Taken together, these shortcomings amount to an Indian statistical ecosystem that falls short of the needs of the world’s largest democracy.
MODES OF DATA COLLECTION
There are two major modes of data collection: administrative, which refers to data collected as a result of an organisation’s daily operations (think of patient registrations at a hospital or new accounts opened at a bank); and surveys, which are based on how a part of a population (what statisticians call a ‘sample’) responds to a set of questions.
PC Mahalanobis, the statistician credited for laying the foundations of the data systems of independent India, “focused on creating credible data sets from representative sample surveys,” says a Mint essay which traced the history of Indian statistical system.
But Mahalanobis’s preference for surveys came at the expense of data collection at the administrative level, the essay argued, and may have undermined the government’s ability to collect regular, reliable data.

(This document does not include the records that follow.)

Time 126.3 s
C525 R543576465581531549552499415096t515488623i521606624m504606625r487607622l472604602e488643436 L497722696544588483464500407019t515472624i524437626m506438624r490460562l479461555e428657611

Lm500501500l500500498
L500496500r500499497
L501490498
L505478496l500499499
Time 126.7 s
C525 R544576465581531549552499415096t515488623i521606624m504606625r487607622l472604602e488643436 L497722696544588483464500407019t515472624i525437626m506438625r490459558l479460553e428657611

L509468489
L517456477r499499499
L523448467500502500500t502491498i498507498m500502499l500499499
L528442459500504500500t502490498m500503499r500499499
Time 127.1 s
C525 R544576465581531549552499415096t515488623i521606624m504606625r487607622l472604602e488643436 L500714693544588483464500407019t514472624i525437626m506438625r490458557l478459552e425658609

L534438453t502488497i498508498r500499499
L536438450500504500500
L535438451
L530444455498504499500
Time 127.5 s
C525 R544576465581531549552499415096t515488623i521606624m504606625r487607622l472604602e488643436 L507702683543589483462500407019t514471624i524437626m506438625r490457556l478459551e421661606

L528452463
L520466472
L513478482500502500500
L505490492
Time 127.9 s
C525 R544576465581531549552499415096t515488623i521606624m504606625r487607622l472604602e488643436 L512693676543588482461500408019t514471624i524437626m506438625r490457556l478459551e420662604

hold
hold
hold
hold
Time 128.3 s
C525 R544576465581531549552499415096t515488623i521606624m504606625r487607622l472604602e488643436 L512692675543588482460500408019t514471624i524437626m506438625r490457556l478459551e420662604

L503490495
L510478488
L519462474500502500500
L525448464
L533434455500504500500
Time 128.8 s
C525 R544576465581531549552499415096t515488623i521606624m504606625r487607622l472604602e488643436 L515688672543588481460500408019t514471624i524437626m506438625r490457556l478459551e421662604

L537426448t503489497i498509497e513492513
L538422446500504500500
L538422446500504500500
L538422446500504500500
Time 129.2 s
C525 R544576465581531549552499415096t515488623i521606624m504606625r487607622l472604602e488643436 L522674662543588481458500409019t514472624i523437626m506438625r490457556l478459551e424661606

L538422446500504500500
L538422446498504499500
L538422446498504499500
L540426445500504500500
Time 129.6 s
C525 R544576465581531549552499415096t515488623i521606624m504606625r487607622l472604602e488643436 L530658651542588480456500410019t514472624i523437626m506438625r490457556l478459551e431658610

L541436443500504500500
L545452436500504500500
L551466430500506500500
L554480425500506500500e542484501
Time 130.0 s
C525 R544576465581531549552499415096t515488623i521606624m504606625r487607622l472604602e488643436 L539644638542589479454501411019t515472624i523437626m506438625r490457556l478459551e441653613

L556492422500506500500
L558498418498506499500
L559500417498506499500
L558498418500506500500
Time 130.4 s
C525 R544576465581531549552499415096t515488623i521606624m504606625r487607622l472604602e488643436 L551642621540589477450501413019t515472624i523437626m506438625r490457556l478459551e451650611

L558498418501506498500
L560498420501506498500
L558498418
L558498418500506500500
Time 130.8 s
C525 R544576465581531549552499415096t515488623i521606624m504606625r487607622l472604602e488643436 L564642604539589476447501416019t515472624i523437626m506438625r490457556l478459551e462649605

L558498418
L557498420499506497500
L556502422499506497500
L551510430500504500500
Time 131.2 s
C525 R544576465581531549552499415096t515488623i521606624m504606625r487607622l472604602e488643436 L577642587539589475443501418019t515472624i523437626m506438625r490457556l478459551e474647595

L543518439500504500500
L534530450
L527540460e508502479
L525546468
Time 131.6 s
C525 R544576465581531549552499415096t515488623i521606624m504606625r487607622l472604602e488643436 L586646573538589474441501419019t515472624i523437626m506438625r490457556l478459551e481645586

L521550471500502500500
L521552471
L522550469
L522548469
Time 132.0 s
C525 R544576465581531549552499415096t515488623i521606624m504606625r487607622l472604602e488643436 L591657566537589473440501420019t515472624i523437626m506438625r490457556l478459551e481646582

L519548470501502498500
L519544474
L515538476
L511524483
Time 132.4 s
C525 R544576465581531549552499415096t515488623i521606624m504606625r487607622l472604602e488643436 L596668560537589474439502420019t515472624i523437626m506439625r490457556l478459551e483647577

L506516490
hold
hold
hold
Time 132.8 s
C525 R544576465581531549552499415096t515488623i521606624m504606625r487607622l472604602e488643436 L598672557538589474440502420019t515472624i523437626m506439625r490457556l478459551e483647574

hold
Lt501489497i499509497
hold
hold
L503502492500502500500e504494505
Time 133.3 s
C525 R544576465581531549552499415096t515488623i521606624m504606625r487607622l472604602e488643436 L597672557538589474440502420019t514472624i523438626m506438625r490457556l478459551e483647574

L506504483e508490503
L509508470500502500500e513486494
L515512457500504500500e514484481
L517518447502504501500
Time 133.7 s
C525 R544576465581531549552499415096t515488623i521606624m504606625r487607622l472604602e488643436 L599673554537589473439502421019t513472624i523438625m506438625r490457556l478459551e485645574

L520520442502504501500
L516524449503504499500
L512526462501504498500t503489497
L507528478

“Instead of being sparingly used for purposes where there was no alternative to sampling, sampling became the first choice of technique for collecting data.” Sometimes, surveys are the only way to capture data. Economic statistics, for example, cannot be collected at the administrative level because of the huge size of the Indian economy’s informal sector, which employs around 90% of the country’s workforce, says Pronab Sen, former chief statistician of India.
Yet India faces challenges to conducting good surveys a population of more than a billion people, relatively high rates of illiteracy, and dependence on the informal economy that simply do not exist in much of the rest of the world, says Sen.
VACANCY ISSUES
The government also employs too few people to carry out regular and robust surveys. The National Sample Survey Office’s (NSSO) field operations division, which is responsible for collecting primary socio-economic data, has around 24% of positions vacant for the posts of junior and senior statistical officers.
The NSSO’s critics do not realise how hard it is to undertake actual data collection on the ground, Sonalde Desai, professor of sociology at the University of Maryland who also conducts the India Human Development Survey (IHDS), said in an email. Without adequate internal staff, the agency must contract with outside agencies.
“This is what both IHDS and NFHS do, and only we know how difficult it is to maintain quality. Some of the agencies we work with are fantastic, and some are struggling themselves. This requires enormous supervision, and if one slips there, the data can be highly questionable,” Desai said.
“This hit-and-miss approach is not acceptable for data that form the core of our policy-building process.”
Experts say that technology can be leveraged to improve data collection systems. Private data collection agencies are already making use of apps and tools to conduct surveys electronically, rather than on paper. But that comes with its own challenges. Richa Verma, who leads the research and analysis team at Social Cops, a data intelligence company, says that better design is key to make it easier for people to adopt technology.
While working with the government and various non-profits, Verma found that many of its trainees have never used a smartphone. Data collection technology must be made simple, and appropriate training must be conducted, so that anyone can be trained to use it.